Mais uma vez, Salvany padeceu da mesma inflamação de quando percorrera o rio Magdalena, dessa vez no olho saudável, e temeu ficar completamente cego. Olhava para tudo com avidez, como nunca mais fosse ver nada daquilo. Em outro dia, sangrou pela boca como havia ocorrido no barco e precisou adiar a partida. Utilizava o lenço vermelho que Isabel lhe presenteara. Ele também gostava de se deixar levar pelos devaneios e imaginar um reencontro com ela ao término da expedição. Queria levar uma vida tranquila em algum lugar da América, onde se dedicaria a curar o povo e a ensiná-lo a se cuidar. A exercer a sua vocação. Mas, ao contrário de Isabel, quando saía da letargia da semiconsciência e se via diante da realidade, considerava aquilo um sonho impossível. Porque sua vida era uma dança mortal entre a doença e a saúde cada vez mais frágil.

Assim que sentiu que tinha forças, deixou Santa Fé de Bogotá rumo à capitania-geral de Quito e, para alcançar mais território, dividiu a expedição. Decidiram que Grajales e Bolaños se dirigiriam a Neiva e a La Plata pela costa, enquanto o praticante Lozano acompanharia Salvany rumo a Cartago, Trujillo e a província de Chocó. Cada grupo levava seis garotos, indígenas ou mestiços, com menos de dez anos.

Atravessaram uma paisagem de vales e montanhas intermináveis — em um dia de jornada passavam do calor ao frio, de selvas pantanosas a picos de três mil metros de altura. Nas selvas, navegavam por rios sem se afastar da margem por medo de encontrarem correntezas e cascatas e, no caso de soçobrarem, não alcançarem a terra.
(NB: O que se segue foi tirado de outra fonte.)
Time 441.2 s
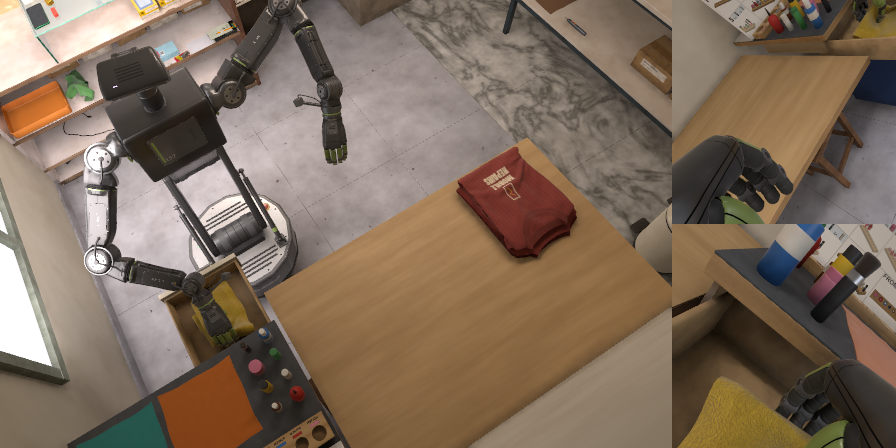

À noite, o céu que se via entre as copas das árvores era o mais estrelado que Salvany já vira. Sentavam-se ao redor de fogueiras para comer os peixes que os carregadores indígenas pescavam com lanças e, então, dormiam em colchonetes de fibra. Os coaxos de milhares de sapos, os gritos dos pássaros noturnos, os uivos dos macacos e os sons roucos dos crocodilos no cio se mesclavam com os roncos dos índios que dormiam feito pedra, esmagando com tapas os mosquitos que zumbiam ao redor. Salvany não pregava o olho. O que fazia era pensar na próxima jornada, em recrutar mais garotos, em protegê-los do contágio entre si... Seu ânimo oscilava entre o entusiasmo advindo do trabalho realizado e o desalento diante da magnitude da tarefa, entre o medo de morrer e a esperança de chegar ao fim do caminho, gozar de um mínimo de reconhecimento e de sossego. Não havia tempestades nem trovões, mas de vez em quando um relâmpago iluminava o rio. Então, o praticante Lozano, que também era cirurgião, via o rosto abatido de Salvany, sua expressão de susto, e lhe parecia a imagem da própria morte.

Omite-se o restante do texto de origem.